Our observation of the impact of HIV on rate-of-change in epigenetic age is consistent with a recent study demonstrating an increase in the rate of epigenetic aging over time in youth with perinatally acquired HIV (Shiau et al., 2021). Comparing 32 youth with perinatally acquired HIV and 8 youth who were perinatally exposed without infection, the authors found significantly higher rate-of-aging in the Pan-tissue clock (1.2 years per year of chronologic age in infected vs. 1.0 in exposed youths, using data from two time points. In addition, they found that higher viral load, as quantified by the area under the curve, was associated with an increase in rate-of-aging in Pan-tissue age. While we have recently shown an early and substantial impact of HIV on the epigenetic aging process in a study comparing peripheral blood epigenetic ages in MACS participants pre- and post-HIV seroconversion with age-matched controls (Breen et al. submitted/under revision), the recent findings from the work of Shiau et al. (2021) and our current study suggest ongoing cellular and epigenetic changes post-seroconversion that evolve and persist over the duration of the years following infection. Significantly, we further demonstrate that the relationship between HIV and epigenetic rate-of-aging is consistent across three epigenetic clocks.
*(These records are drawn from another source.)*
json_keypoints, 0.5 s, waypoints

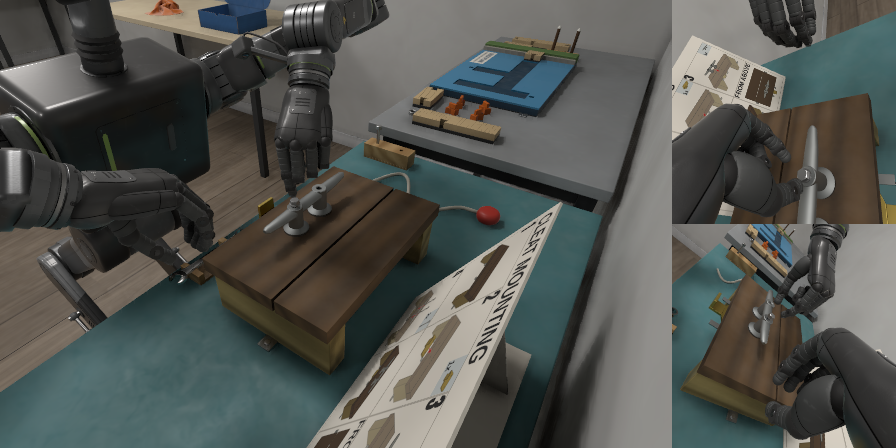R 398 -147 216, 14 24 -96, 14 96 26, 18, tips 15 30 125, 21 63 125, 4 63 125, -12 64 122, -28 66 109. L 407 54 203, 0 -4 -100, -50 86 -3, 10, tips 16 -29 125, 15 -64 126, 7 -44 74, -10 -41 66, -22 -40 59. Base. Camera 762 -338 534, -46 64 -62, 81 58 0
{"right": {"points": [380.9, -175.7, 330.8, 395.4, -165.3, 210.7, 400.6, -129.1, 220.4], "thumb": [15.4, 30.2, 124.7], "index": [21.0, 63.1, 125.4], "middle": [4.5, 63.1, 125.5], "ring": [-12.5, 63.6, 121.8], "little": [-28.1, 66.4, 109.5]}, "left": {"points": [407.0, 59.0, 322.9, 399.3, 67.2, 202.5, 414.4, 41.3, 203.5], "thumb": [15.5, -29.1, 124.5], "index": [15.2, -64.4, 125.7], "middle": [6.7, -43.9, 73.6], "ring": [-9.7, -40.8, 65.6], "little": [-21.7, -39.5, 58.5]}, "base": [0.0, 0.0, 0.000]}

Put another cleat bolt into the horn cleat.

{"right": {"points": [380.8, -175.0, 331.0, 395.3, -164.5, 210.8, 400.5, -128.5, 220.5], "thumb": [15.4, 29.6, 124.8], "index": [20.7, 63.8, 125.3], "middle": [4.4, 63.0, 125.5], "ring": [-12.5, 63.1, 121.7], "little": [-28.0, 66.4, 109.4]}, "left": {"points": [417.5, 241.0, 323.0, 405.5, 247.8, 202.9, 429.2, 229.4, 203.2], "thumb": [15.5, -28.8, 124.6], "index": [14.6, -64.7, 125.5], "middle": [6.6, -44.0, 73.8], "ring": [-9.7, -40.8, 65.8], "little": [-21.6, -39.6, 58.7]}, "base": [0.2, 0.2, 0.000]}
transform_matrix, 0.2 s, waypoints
We find that the effect of HIV on rate-of-shortening of DNAmTL is even more pronounced, suggesting an important impact of untreated HIV on cellular replicative history.
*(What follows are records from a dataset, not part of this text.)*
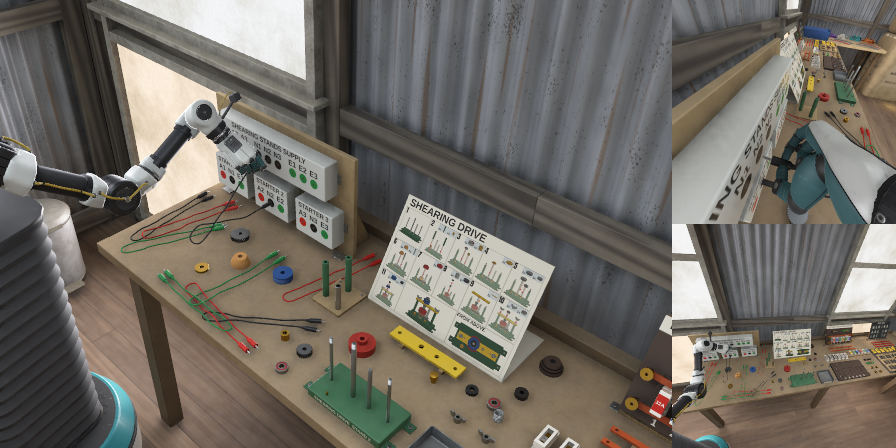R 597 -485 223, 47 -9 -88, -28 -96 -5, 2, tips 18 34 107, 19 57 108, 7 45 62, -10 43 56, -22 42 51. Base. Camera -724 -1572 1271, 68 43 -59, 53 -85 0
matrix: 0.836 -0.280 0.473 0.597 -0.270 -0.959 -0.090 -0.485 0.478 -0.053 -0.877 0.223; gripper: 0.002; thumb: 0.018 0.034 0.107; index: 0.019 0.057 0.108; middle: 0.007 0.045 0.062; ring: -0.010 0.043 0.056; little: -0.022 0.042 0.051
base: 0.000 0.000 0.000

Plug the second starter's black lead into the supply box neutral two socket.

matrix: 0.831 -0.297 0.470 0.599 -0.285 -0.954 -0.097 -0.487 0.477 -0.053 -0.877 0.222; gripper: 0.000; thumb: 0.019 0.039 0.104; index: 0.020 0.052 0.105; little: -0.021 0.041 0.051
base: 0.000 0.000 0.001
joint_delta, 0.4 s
Limitations of our study include the lack of additional time points across the years of infection to examine for non-linearities in the relationship between HIV infection and epigenetic aging with longer duration of infection. Future studies are needed to examine 3 or more visits within HIV-infected individuals over the years following infection. We utilized the MACS cohort because of its wealth of archival longitudinal specimens from the pre-HAART era, with carefully annotated data on immunologic, virologic, and clinical measures for each participant. A limitation of our study is that there were no women in this cohort, and there were very small numbers of non-white participants. Future studies are needed to examine the relationship between HIV status and rate-of-aging in large longitudinal cohorts that include women and representation from diverse racial and ethnic groups. Finally, because this study focuses on epigenetic aging prior to highly active anti-retroviral therapy (HAART), our findings are not directly translatable to PLWH who have initiated HAART. Additional studies are in progress to examine the pace of epigenetic aging in PLWH while on therapy.
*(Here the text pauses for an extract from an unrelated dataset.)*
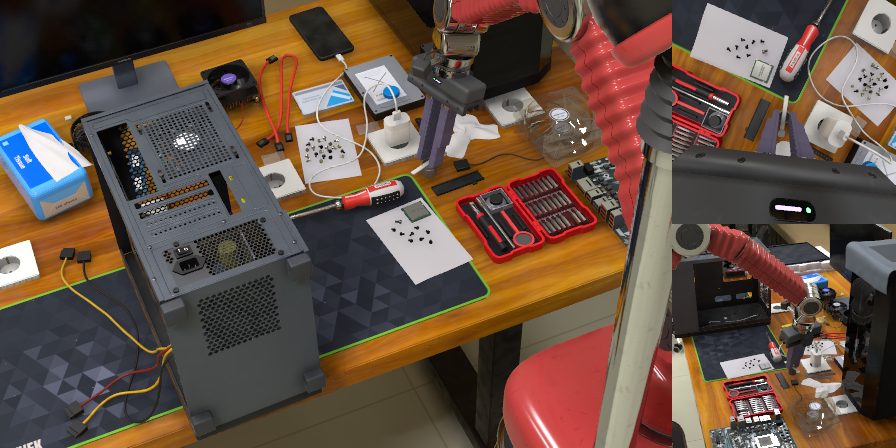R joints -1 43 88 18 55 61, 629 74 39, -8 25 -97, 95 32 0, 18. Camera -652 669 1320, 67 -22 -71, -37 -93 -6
This work emphasizes the important relationship between HIV infection and epigenetic aging, not only in elevating the estimated DNA methylation age across clocks, but also having a significant effect on the rate-of-change in multiple clocks as well as on an estimate of cell replicative history. Because these clocks are closely tied to chronologic age and healthspan and lifespan, the acceleration of aging may represent a mechanism linking HIV and earlier onset of age-related illnesses. Future research is needed to investigate targeted therapies to prevent accelerated cellular senescence and functional decline in an aging population of PLWH.